Итак, стоило моей бабушке приблизиться к троим не на шутку разъяренным духовным лицам, которых она тут же бестактно во всеуслышание объявила старыми пьяницами и развратниками, как кровопролитие мгновенно прекратилось. А поскольку «эскалера» означало лестница, дерущиеся молча малодушно положили ее к ногам моей бабушки — в знак перемирия или даже капитуляции.
А минутой позже бабушка схватила меня двумя пальцами за ухо и почти подняла в воздух.
— А ты, порке не есть в эскуеле, шалопай-олу-шалопай?
Речь шла о школе, и никакие уловки тут не годились, поскольку урок географии давно уже был в разгаре. Я виновато пробормотал:
— Гран папа сказал…
— Ай сектир — к чертям собачим и гран папа, и церкова, и синагога и мечит! Марш в эскуеле и поклон сеньору Стойчеву!
«Сеньор» Стойчев, как я уже пояснил, был нашим классным руководителем. Я шустро увернулся от бабушкиного подзатыльника и помчался в школу. На спине у меня подпрыгивал школьный ранец из картона, на котором красовалась назидательная во всех отношениях надпись: Кто учится, у того все получится.
Новая неделя часто начиналась для деда таким вот образом. Да, друзья мои, прямо скажем, плохо она начиналась — скандалами и религиозными междоусобицами, которые посторонний и непосвященный наблюдатель мог бы счесть чуть ли не предвестником этнического противостояния или даже грядущих кровопролитий. Но в той атмосфере добрососедства, которая властвовала над кварталом Среднее Кладбище, об этом не могло быть и речи: стоило раскаленному солнцу погрузиться в рисовые поля, а первому ветерку, напоенному летним ароматом сена и разогретой зноем земли, подуть с полей, как все трое духовных предводителей, отслужив каждый свою вечерню, важно ступая, отправлялись в трактир, что напротив турецкой бани. Там их уже поджидал мой дед, заранее заказав шкалики анисовой водки и закуску — коричневые запеченные яйца, как будто нынешним ранним утром ничего не случилось.
Что происходило далее, вам уже известно, так как все задокументировано господином Костасом Пападопулосом.
Если таким было начало недели, то ее конец выглядел совсем по-другому. Возьмем, к примеру, четверг — уже после того, как домохозяйки накупили всякой всячины на большом еженедельном базаре, а сам базар, усталый и пресытившийся разговорами, торгами и попытками надуть друг друга, лениво свертывал свои паруса до следующего четверга.

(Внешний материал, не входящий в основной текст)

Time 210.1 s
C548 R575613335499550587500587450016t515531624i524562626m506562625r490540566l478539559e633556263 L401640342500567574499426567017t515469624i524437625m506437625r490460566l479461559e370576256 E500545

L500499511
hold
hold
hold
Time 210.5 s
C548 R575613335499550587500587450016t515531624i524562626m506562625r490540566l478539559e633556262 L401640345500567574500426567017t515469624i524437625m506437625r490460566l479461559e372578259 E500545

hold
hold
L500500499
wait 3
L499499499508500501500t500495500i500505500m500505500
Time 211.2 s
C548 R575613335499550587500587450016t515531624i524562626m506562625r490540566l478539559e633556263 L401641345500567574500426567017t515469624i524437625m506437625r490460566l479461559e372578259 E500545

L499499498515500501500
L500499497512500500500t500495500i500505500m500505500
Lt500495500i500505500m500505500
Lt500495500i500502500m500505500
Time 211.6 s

Тогда в старый хамам, то есть турецкую баню, первым делом отправлялись, постукивая туфлями на деревянной подошве без задников, стройные замужние турчанки. Потому как завтра наступала пятница, священный, как уже было сказано, день для мусульман, и турчанкам надлежало встретить его чистыми и благоухающими.

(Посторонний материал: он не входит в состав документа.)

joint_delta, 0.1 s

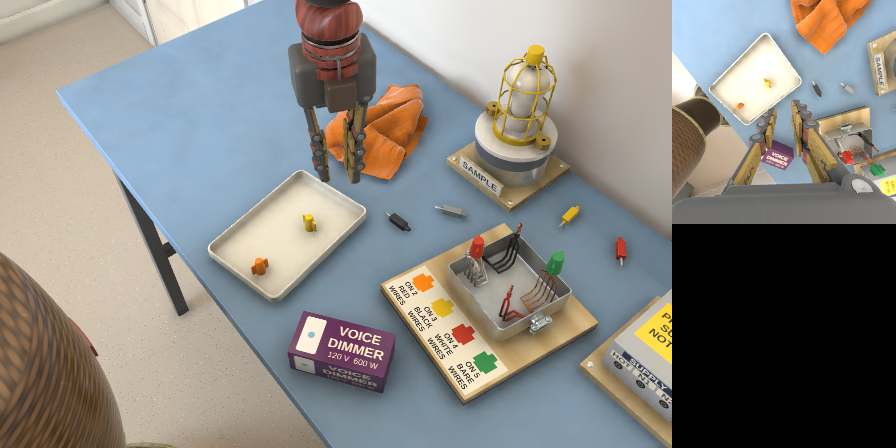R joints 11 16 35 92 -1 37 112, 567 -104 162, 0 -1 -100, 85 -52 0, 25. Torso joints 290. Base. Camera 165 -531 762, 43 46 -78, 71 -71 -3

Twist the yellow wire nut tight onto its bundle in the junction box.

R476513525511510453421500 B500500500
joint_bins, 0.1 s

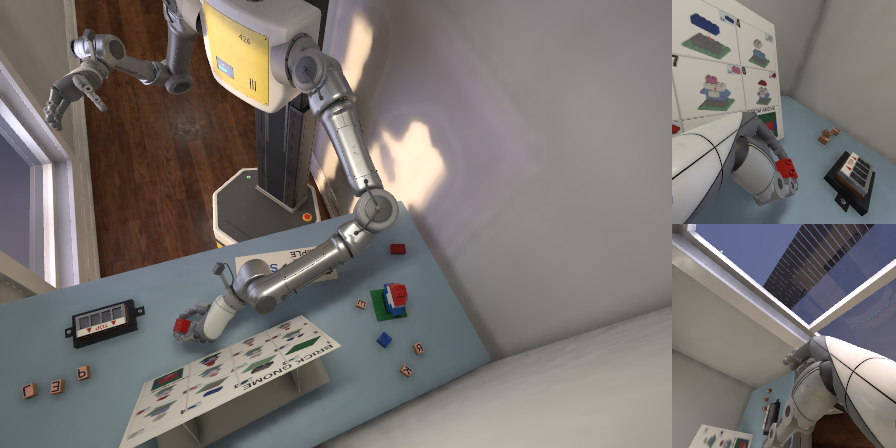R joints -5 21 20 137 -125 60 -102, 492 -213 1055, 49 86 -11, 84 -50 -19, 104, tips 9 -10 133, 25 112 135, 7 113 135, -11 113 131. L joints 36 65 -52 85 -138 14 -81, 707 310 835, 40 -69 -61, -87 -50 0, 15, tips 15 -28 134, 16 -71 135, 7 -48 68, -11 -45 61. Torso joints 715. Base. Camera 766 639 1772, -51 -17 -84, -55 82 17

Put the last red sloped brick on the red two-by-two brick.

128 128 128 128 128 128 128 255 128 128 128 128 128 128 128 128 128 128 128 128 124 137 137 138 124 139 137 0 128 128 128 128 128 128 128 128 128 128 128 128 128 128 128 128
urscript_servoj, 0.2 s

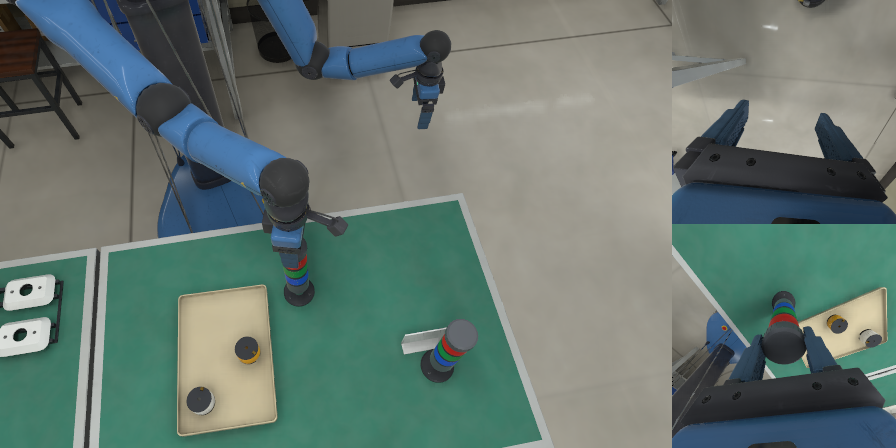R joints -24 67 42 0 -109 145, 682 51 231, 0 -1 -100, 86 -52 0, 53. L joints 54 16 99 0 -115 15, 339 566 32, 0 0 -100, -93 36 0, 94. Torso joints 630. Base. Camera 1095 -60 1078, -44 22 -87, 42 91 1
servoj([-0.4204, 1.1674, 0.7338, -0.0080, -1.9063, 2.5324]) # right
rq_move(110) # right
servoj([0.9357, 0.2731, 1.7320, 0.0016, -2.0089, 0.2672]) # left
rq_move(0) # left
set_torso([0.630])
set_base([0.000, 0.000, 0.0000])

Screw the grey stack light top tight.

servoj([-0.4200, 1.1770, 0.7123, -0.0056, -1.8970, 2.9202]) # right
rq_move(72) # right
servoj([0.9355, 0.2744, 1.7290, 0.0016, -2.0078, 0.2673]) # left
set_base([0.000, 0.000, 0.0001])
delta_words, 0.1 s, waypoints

Под виноградной лозой во дворе трактира занимали позиции наиболее ревностные и авторитетные ценители, которые со знанием дела потягивали из шкаликов анисовку, причмокивая и обмениваясь тихими комментариями. Излишне говорить, что там восседали и трое духовных предводителей нашего квартала. Дед прибегал позднее — все еще в рабочей одежде, испачканный ржавчиной и сажей.